Description of problem: Have been having occasional system lockups after the 2.6.10-1.770_FC3 kernel. Seems to be pretty consistent in that it does occur, seen in all kernels since. However, the time it takes to show up varies from hours to several days. After 2 lockups on Monday (of course) while moving between gnome desktops, finally compiled Ingo's lockupcli and ran it to see if I could confirm that the nmi_watchdog=1 parameter actually worked on the box. For about 30 seconds after starting, the system did slow, but continued to take keyboard and mouse input. After 30 seconds or so, it finally hung solid. In the serial window, just prior to the lockup, the oops message did print. As soon as that popped out, the box was hung. Version-Release number of selected component (if applicable): all since 2.6.10-1.770_FC3 How reproducible: run Ingo's lockupcli. Steps to Reproduce: 1. compile Ingo's lockupcli 2. run it 3. Actual results: hard system hang after a few 10's of seconds Expected results: No hard system hangs Additional info: logs to follow. This is happening on 2 similar ICH5 based systems.

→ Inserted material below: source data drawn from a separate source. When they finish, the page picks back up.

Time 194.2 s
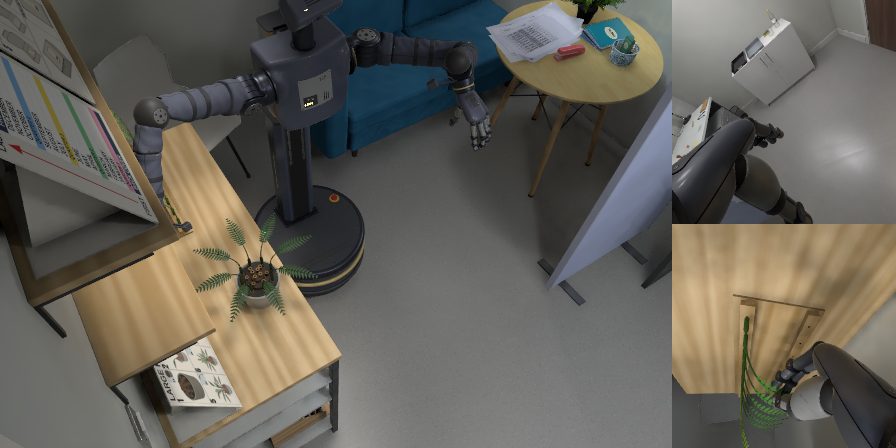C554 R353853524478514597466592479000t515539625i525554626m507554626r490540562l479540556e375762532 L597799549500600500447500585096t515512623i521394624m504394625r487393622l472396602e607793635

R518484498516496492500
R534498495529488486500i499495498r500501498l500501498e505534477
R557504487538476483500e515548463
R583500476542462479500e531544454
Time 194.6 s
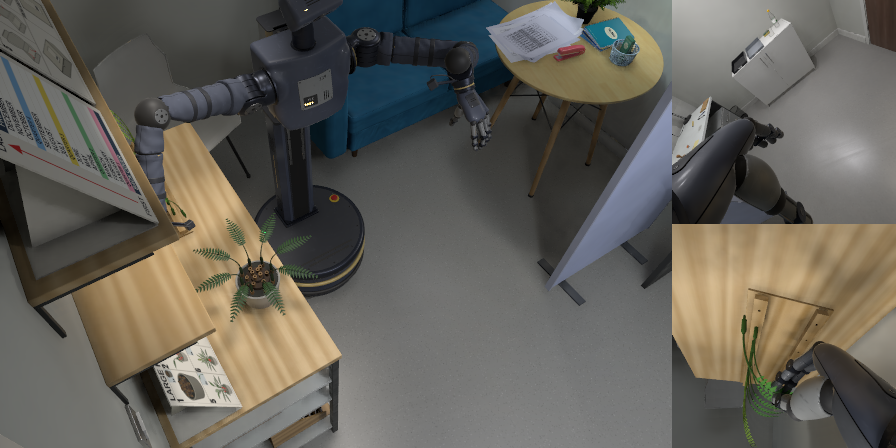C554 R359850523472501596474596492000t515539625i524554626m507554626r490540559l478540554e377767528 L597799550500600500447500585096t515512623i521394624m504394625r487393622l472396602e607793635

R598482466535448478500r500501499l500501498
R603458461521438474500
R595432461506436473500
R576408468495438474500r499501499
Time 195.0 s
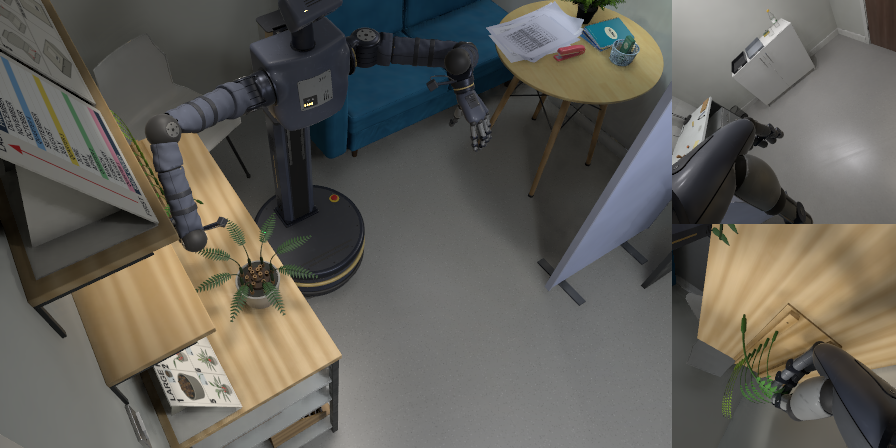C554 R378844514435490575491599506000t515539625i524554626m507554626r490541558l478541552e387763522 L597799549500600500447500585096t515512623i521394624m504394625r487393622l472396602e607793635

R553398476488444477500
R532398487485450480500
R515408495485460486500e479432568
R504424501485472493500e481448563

Created attachment 117643 [details] serial console log of oops prior to hang
I had previously reported this in bug 154190, but that never went anywhere. This seems to be a way to reproduce that I could not previously.
well, running lock-up-the-box did lock up the box, but the NMI watchdog got a traceback of it. So it works as advertised. do your other hard lockups (_NOT_ the self-induced ones) produce any NMI watchdog output on the serial console?

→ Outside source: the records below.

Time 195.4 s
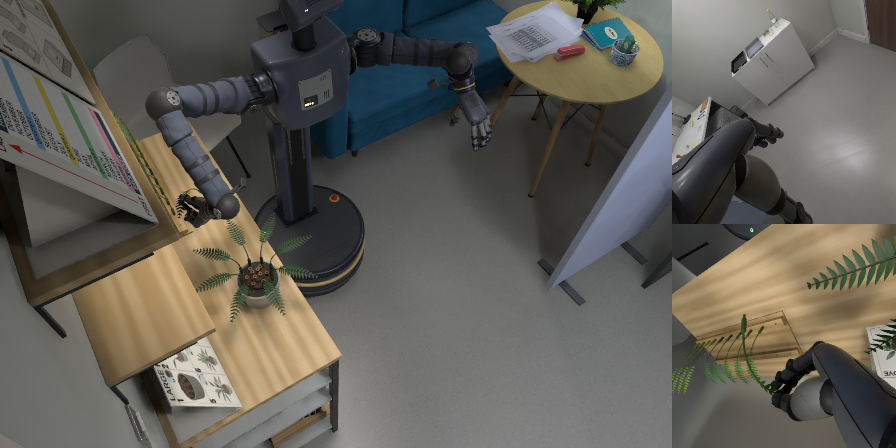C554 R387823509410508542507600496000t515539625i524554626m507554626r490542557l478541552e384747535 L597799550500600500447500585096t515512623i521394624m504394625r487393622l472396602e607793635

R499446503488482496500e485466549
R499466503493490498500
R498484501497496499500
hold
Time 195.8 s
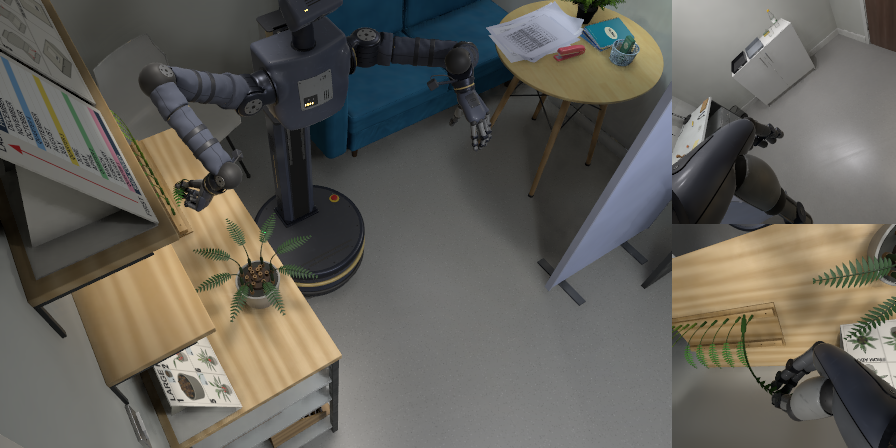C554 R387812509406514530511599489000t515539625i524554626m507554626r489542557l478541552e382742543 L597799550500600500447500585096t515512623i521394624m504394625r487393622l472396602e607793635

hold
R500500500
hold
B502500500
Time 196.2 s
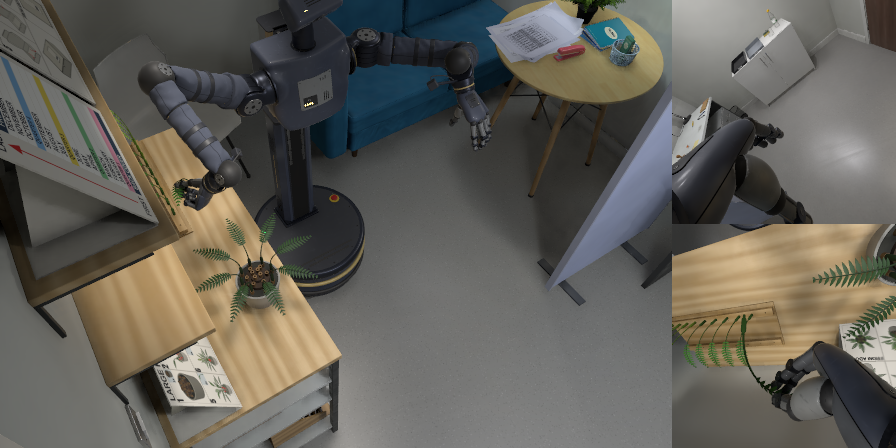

(In reply to comment #3) > well, running lock-up-the-box did lock up the box, but the NMI watchdog got a > traceback of it. So it works as advertised. Ok. thought it was going to dump me into the debugger or something. So the behavior is to dump some info, then hang, correct? > > do your other hard lockups (_NOT_ the self-induced ones) produce any NMI > watchdog output on the serial console? Yes and no. :) Did save one on the laptop that got re-installed. Will attempt another capture. One other odd point with no hard data to back it up: the fails seem to come in clusters: I can run 2 weeks or so, and then suddenly, for a day or two, things jump the track continiously. I may get 4 or 5 lockups back to back to back. Then it goes away for a coupla weeks. This happened on Monday of this week (2005-09-12) again. Hm. I see that this was about 30 days ago when this was opened.... Yes, we can leave this in needinfo until I get a chance to bang on a system with serial console attached and logging. Just that these systems are my workstations, and the boss is rather demanding. :)
Good news and bad news. The good news is that the hang is 100% reproducible with a few seconds. Fire up gmplayer on your fav video, and start moving the window around with the mouse. It will hang in 10-15 seconds. Bad news is that there is no backtrace.

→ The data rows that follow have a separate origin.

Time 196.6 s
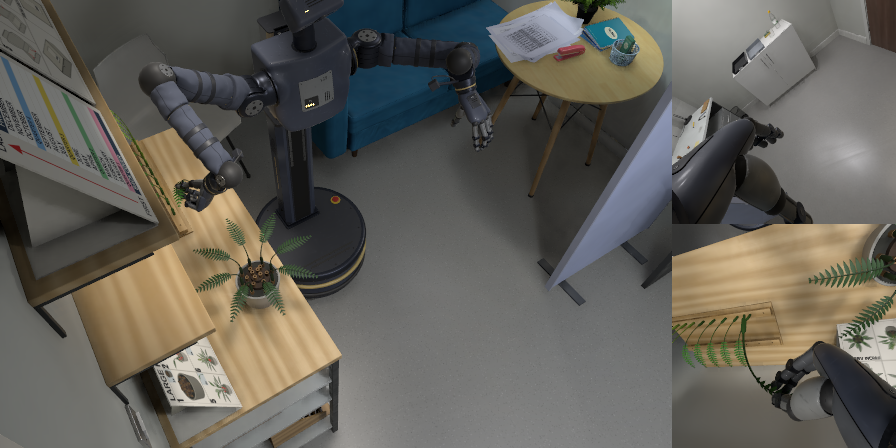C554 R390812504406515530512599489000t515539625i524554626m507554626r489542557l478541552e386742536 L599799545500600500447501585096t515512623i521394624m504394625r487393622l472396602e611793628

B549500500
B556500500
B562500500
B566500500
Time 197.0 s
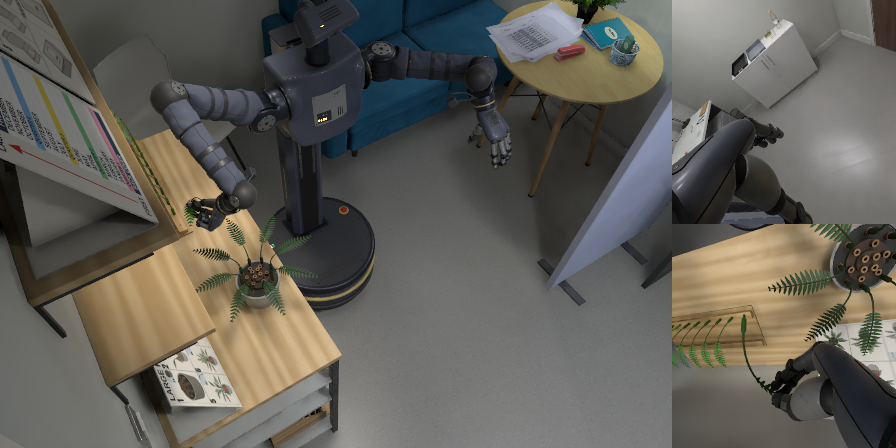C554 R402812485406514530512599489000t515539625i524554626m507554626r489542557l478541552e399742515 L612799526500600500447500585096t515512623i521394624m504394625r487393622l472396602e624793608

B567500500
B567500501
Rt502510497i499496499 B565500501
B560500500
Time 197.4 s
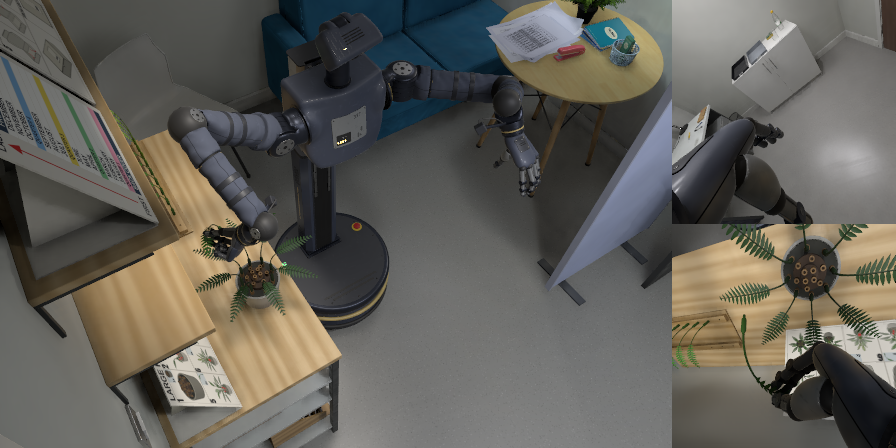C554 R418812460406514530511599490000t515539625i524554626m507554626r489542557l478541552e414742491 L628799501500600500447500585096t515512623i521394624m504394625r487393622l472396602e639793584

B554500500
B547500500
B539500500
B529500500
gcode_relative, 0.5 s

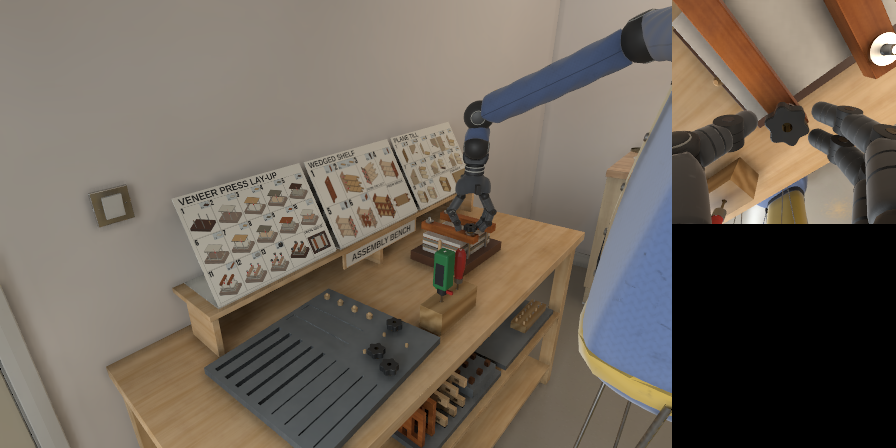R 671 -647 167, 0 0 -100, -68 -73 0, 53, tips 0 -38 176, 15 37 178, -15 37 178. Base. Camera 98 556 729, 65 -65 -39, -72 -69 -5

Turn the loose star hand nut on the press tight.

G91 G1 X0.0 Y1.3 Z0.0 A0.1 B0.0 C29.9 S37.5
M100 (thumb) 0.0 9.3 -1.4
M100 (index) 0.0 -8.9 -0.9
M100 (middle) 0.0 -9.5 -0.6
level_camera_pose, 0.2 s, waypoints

One other comment, the hang almost always involves the graphical subsys. It has happened when switching between desktops, and raising and lowering something like firefox when trying to peek at a partially obscured window. On other similar systems without graphics, have never observed it. In comment 5, I let the system sit after the last hang for ~30 minutes before giving up.
This is a mass-update to all currently open Fedora Core 3 kernel bugs. Fedora Core 3 support has transitioned to the Fedora Legacy project. Due to the limited resources of this project, typically only updates for new security issues are released. As this bug isn't security related, it has been migrated to a Fedora Core 4 bug. Please upgrade to this newer release, and test if this bug is still present there. This bug has been placed in NEEDINFO_REPORTER state. Due to the large volume of inactive bugs in bugzilla, if this bug is still in this state in two weeks time, it will be closed. Should this bug still be relevant after this period, the reporter can reopen the bug at any time. Any other users on the Cc: list of this bug can request that the bug be reopened by adding a comment to the bug. Thank you.
This is a mass-update to all currently open kernel bugs. A new kernel update has been released (Version: 2.6.15-1.1830_FC4) based upon a new upstream kernel release. Please retest against this new kernel, as a large number of patches go into each upstream release, possibly including changes that may address this problem. This bug has been placed in NEEDINFO_REPORTER state. Due to the large volume of inactive bugs in bugzilla, if this bug is still in this state in two weeks time, it will be closed. Should this bug still be relevant after this period, the reporter can reopen the bug at any time. Any other users on the Cc: list of this bug can request that the bug be reopened by adding a comment to the bug. If this bug is a problem preventing you from installing the release this version is filed against, please see bug 169613. Thank you.
Closing per previous comment.